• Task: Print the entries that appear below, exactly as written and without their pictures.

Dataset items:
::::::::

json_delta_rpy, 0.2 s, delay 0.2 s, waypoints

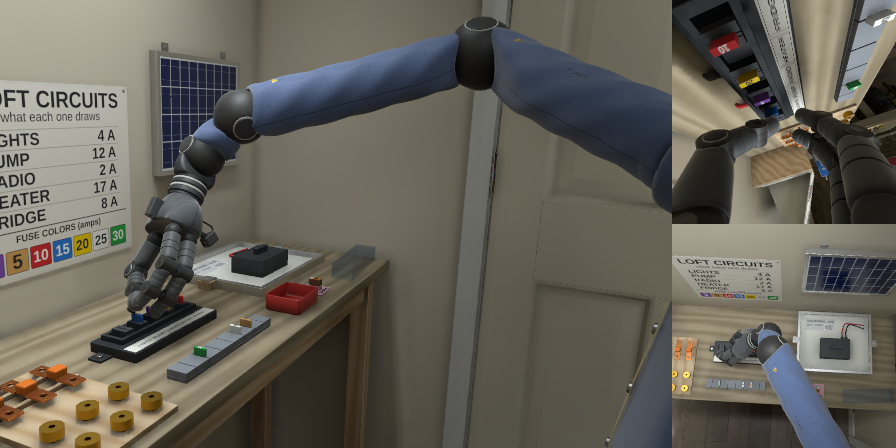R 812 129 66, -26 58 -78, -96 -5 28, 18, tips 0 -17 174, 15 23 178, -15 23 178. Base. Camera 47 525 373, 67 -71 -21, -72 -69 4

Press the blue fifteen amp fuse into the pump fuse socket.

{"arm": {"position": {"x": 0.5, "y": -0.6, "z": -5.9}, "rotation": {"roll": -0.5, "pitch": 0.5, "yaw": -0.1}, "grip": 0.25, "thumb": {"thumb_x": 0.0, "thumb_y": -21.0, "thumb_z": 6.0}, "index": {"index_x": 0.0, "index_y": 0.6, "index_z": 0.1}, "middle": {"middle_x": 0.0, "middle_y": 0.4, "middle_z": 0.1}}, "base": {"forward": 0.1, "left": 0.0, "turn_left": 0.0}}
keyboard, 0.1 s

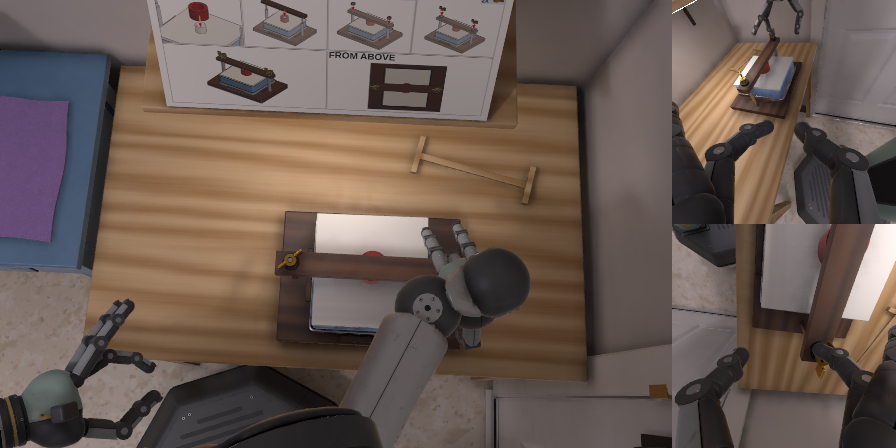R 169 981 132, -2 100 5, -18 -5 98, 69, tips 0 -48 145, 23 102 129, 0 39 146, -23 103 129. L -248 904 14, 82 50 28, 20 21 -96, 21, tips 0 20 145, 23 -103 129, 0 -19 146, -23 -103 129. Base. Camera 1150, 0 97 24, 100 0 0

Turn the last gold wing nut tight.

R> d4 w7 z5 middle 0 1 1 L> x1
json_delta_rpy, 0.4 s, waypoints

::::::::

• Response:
json_delta_rpy, 0.2 s, delay 0.2 s, waypoints

R 812 129 66, -26 58 -78, -96 -5 28, 18, tips 0 -17 174, 15 23 178, -15 23 178. Base. Camera 47 525 373, 67 -71 -21, -72 -69 4

Press the blue fifteen amp fuse into the pump fuse socket.

{"arm": {"position": {"x": 0.5, "y": -0.6, "z": -5.9}, "rotation": {"roll": -0.5, "pitch": 0.5, "yaw": -0.1}, "grip": 0.25, "thumb": {"thumb_x": 0.0, "thumb_y": -21.0, "thumb_z": 6.0}, "index": {"index_x": 0.0, "index_y": 0.6, "index_z": 0.1}, "middle": {"middle_x": 0.0, "middle_y": 0.4, "middle_z": 0.1}}, "base": {"forward": 0.1, "left": 0.0, "turn_left": 0.0}}
keyboard, 0.1 s

R 169 981 132, -2 100 5, -18 -5 98, 69, tips 0 -48 145, 23 102 129, 0 39 146, -23 103 129. L -248 904 14, 82 50 28, 20 21 -96, 21, tips 0 20 145, 23 -103 129, 0 -19 146, -23 -103 129. Base. Camera 1150, 0 97 24, 100 0 0

Turn the last gold wing nut tight.

R> d4 w7 z5 middle 0 1 1 L> x1
json_delta_rpy, 0.4 s, waypoints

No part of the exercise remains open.